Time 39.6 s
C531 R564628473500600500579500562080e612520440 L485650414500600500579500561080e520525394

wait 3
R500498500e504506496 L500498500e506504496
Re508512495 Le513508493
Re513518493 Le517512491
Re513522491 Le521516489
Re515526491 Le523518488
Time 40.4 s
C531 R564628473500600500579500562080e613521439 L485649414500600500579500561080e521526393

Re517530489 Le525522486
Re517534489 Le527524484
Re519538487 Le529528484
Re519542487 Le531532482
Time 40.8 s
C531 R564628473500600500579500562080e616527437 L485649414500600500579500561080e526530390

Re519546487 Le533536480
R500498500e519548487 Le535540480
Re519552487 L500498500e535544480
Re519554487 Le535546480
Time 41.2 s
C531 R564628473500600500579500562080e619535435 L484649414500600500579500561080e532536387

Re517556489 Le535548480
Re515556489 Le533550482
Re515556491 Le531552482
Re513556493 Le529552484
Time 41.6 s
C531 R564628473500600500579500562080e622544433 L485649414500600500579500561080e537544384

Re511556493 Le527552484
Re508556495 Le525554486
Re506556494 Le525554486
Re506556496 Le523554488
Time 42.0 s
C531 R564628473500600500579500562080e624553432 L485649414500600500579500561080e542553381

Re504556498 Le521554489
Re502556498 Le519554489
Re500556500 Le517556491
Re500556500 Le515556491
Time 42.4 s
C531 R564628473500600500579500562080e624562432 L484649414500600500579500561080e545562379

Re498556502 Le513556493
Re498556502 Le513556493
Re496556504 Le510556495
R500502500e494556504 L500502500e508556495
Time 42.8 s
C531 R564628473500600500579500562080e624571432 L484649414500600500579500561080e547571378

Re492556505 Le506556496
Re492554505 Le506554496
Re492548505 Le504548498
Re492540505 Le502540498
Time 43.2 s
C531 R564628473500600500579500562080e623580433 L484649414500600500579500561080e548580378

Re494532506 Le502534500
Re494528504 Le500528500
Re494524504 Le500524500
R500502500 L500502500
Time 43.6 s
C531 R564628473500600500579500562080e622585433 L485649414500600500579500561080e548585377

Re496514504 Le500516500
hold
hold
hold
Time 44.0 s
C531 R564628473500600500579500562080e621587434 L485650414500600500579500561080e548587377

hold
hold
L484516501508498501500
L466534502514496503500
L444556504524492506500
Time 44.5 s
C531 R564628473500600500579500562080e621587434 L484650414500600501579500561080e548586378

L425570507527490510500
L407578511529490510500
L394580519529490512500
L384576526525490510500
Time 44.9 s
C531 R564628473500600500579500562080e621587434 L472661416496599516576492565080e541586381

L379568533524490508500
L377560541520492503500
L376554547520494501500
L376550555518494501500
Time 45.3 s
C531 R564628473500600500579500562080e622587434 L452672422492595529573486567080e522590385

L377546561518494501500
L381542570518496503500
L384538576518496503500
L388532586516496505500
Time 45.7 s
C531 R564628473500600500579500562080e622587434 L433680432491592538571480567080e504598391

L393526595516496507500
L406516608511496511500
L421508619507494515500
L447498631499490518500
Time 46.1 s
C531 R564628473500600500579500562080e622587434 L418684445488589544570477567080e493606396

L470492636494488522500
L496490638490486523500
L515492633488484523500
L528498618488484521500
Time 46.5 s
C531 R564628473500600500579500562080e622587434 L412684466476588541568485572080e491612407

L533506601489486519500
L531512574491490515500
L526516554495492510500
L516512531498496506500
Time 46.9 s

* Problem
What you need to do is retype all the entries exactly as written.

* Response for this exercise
Time 39.6 s
C531 R564628473500600500579500562080e612520440 L485650414500600500579500561080e520525394

wait 3
R500498500e504506496 L500498500e506504496
Re508512495 Le513508493
Re513518493 Le517512491
Re513522491 Le521516489
Re515526491 Le523518488
Time 40.4 s
C531 R564628473500600500579500562080e613521439 L485649414500600500579500561080e521526393

Re517530489 Le525522486
Re517534489 Le527524484
Re519538487 Le529528484
Re519542487 Le531532482
Time 40.8 s
C531 R564628473500600500579500562080e616527437 L485649414500600500579500561080e526530390

Re519546487 Le533536480
R500498500e519548487 Le535540480
Re519552487 L500498500e535544480
Re519554487 Le535546480
Time 41.2 s
C531 R564628473500600500579500562080e619535435 L484649414500600500579500561080e532536387

Re517556489 Le535548480
Re515556489 Le533550482
Re515556491 Le531552482
Re513556493 Le529552484
Time 41.6 s
C531 R564628473500600500579500562080e622544433 L485649414500600500579500561080e537544384

Re511556493 Le527552484
Re508556495 Le525554486
Re506556494 Le525554486
Re506556496 Le523554488
Time 42.0 s
C531 R564628473500600500579500562080e624553432 L485649414500600500579500561080e542553381

Re504556498 Le521554489
Re502556498 Le519554489
Re500556500 Le517556491
Re500556500 Le515556491
Time 42.4 s
C531 R564628473500600500579500562080e624562432 L484649414500600500579500561080e545562379

Re498556502 Le513556493
Re498556502 Le513556493
Re496556504 Le510556495
R500502500e494556504 L500502500e508556495
Time 42.8 s
C531 R564628473500600500579500562080e624571432 L484649414500600500579500561080e547571378

Re492556505 Le506556496
Re492554505 Le506554496
Re492548505 Le504548498
Re492540505 Le502540498
Time 43.2 s
C531 R564628473500600500579500562080e623580433 L484649414500600500579500561080e548580378

Re494532506 Le502534500
Re494528504 Le500528500
Re494524504 Le500524500
R500502500 L500502500
Time 43.6 s
C531 R564628473500600500579500562080e622585433 L485649414500600500579500561080e548585377

Re496514504 Le500516500
hold
hold
hold
Time 44.0 s
C531 R564628473500600500579500562080e621587434 L485650414500600500579500561080e548587377

hold
hold
L484516501508498501500
L466534502514496503500
L444556504524492506500
Time 44.5 s
C531 R564628473500600500579500562080e621587434 L484650414500600501579500561080e548586378

L425570507527490510500
L407578511529490510500
L394580519529490512500
L384576526525490510500
Time 44.9 s
C531 R564628473500600500579500562080e621587434 L472661416496599516576492565080e541586381

L379568533524490508500
L377560541520492503500
L376554547520494501500
L376550555518494501500
Time 45.3 s
C531 R564628473500600500579500562080e622587434 L452672422492595529573486567080e522590385

L377546561518494501500
L381542570518496503500
L384538576518496503500
L388532586516496505500
Time 45.7 s
C531 R564628473500600500579500562080e622587434 L433680432491592538571480567080e504598391

L393526595516496507500
L406516608511496511500
L421508619507494515500
L447498631499490518500
Time 46.1 s
C531 R564628473500600500579500562080e622587434 L418684445488589544570477567080e493606396

L470492636494488522500
L496490638490486523500
L515492633488484523500
L528498618488484521500
Time 46.5 s
C531 R564628473500600500579500562080e622587434 L412684466476588541568485572080e491612407

L533506601489486519500
L531512574491490515500
L526516554495492510500
L516512531498496506500
Time 46.9 s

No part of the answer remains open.